Em 1975, o chefe do setor, José do Amaral Garbogini, chegou a admitir o uso dos métodos violentos ao reagir a matérias jornalísticas que tratavam da tortura contra empregados do porto. Segundo ele, as práticas seriam necessárias para o cumprimento das atribuições do DVI na desarticulação de supostas quadrilhas subversivas.

Sindicatos

A vigilância sobre os empregados tornava-se ainda mais severa nos períodos de eleição para as diretorias de sindicatos. A política de arrocho salarial da ditadura, alinhada aos interesses da CDS e de outras grandes empresas, gerava insatisfação cada vez maior entre os trabalhadores.

No Porto de Santos, a baixa remuneração se somava à ampliação de jornadas, à supressão de folgas semanais e à falta de condições de segurança. Desmobilizar protestos contra esse cenário estava na ordem do dia da Companhia Docas, que tinha nas lideranças sindicais seu alvo preferencial para as ações de monitoramento.

As investigações apontam que o ataque aos sindicatos de trabalhadores do terminal começou logo depois do golpe de 1964, quando as entidades passaram por intervenções e tiveram suas diretorias afastadas. No primeiro ano da ditadura, representantes dos trabalhadores foram enviados ao navio-prisão Raul Soares, ancorado em Santos, para manter militantes políticos sob tortura em ambientes insalubres.

Navio-prisão Raul Soares

O MPF acrescenta que a perseguição aos sindicalistas no porto se estendeu por todo o período da ditadura, inclusive após a transição da CDS para a Codesp, em 1980. A promotoria enfatiza que, ao assumir o comando do porto, a Codesp “herdou e deu prosseguimento a um sistema repressivo interno criado por sua antecessora”.

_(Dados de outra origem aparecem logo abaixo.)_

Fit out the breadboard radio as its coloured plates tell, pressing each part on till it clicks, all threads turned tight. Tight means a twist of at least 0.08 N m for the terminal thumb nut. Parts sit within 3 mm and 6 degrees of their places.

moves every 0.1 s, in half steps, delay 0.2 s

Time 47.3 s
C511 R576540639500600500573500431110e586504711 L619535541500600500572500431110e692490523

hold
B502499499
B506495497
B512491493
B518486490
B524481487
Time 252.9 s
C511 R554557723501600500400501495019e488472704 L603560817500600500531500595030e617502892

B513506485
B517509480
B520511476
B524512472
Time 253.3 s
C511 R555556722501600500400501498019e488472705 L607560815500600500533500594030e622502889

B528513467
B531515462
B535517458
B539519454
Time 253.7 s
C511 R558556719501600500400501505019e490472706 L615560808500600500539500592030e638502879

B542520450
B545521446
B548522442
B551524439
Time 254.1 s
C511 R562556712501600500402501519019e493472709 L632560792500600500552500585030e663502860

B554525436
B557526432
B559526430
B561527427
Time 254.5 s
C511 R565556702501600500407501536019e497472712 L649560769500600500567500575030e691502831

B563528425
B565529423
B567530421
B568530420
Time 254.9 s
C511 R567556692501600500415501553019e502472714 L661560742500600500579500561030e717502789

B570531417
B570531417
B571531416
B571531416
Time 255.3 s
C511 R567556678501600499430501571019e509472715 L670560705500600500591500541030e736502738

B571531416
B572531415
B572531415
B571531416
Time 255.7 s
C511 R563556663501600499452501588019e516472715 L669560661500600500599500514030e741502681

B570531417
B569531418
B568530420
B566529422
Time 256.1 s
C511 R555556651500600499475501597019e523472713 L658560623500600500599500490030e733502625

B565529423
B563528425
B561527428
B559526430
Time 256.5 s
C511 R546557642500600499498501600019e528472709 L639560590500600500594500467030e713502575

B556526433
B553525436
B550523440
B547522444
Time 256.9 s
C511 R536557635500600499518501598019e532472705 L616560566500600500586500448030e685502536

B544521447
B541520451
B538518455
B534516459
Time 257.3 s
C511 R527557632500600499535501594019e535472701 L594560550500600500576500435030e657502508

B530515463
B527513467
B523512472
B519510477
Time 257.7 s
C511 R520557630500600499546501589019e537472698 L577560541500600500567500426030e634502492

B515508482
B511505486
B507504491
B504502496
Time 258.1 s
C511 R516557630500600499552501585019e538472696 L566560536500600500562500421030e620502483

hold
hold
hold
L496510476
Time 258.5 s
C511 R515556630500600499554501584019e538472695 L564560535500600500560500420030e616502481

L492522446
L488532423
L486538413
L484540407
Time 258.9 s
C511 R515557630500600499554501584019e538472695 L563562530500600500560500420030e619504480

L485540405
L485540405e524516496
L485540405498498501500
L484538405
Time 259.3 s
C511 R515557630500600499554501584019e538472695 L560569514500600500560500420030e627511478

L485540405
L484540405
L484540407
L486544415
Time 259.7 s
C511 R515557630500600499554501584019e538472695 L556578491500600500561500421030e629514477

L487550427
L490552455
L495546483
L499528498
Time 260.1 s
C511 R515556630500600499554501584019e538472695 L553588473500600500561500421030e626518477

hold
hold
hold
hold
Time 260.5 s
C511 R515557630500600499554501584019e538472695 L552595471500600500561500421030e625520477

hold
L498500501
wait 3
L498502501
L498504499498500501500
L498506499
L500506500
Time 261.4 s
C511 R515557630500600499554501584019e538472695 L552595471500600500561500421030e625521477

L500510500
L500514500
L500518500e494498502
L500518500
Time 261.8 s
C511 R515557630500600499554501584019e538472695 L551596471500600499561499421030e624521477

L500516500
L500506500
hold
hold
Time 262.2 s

Além das torturas e prisões, os trabalhadores sofriam com demissões e enfrentavam processos por subversão ou atentado à segurança nacional, que somente depois de muito tempo de tramitação resultavam em absolvições por falta de provas ou inexistência de crimes. “Ainda assim, os registros em órgãos de repressão e os constrangimentos pelas acusações tornavam inviável a recolocação no mercado de trabalho. Marcados pela humilhação, muitos amargaram longos períodos de desemprego nos anos seguintes”, aponta relato do MPF.

Greve no Porto de Santos - Foto: Crédito Jornal A Tribuna de Santos

O inquérito sobre a CDS/CODESP/APS é um dos procedimentos que o MPF conduz a respeito da associação entre empresas e o regime militar para a perseguição política de trabalhadores. As apurações foram realizadas em parceria com a Universidade Federal de São Paulo (Unifesp), que forneceu apoio científico e metodológico. Parte dos recursos para o financiamento das atividades é oriunda do Termo de Ajustamento de Conduta (TAC) que o Ministério Público firmou com a Volkswagen em 2020, após investigações sobre a colaboração da montadora com a ditadura.

Cultura da Perseguição e do Assédio Moral

Em 2009 a empresa assinou um Termo de Ajuste de Conduta (TAC N°034/2009 - ICP n° 15.661/2007), se comprometendo:

“Não submeter, permitir ou tolerar que seus empregados sejam expostos ao chamado assédio moral, resguardando-os de humilhações e, de atos vexatórios e agressivos e de qualquer tipo de perseguição, enfim, garantindo-lhes tratamento digno e comparável com sua condição humana”

Em 23/02/2011, matéria publicada no Site Falasantos (republicada neste site) "Nem nos Tempos de Raul Soares", retrata que a perseguição e o assédio moral na Guarda Portuária (GPort) continuou mesmo após o termino da Ditadura Militar.

Os argumentos revelados pelo então Superintendente da GPort, Celso Simonetti Trench Júnior, em ofício encaminhado ao Sindaport, revelam notadamente sua ultrapassada vocação autocrata, há muito em desuso e que já não significava absolutamente nada em termos de administrações modernas e profissionalizadas.

Em 27 de outubro de 2019, houve um verdadeiro terrorismo psicológico quando vários guardas portuários foram obrigados a dobrar a sua jornada, conforme comunicado enviado aos supervisores pelo Gerente de Operações da Guarda Portuária (GPort), Wagner Pinheiro de Almeida, a não ser que fossem dispensados por ordem direta dele ou do superintendente.

Guardas portuários foram obrigados a dobrar a jornada - Foto: Crédito Jornal A Tribuna de Santos

Recentemente a empresa foi condenada, por duas vezes, por perseguição e assédio moral a um inspetor.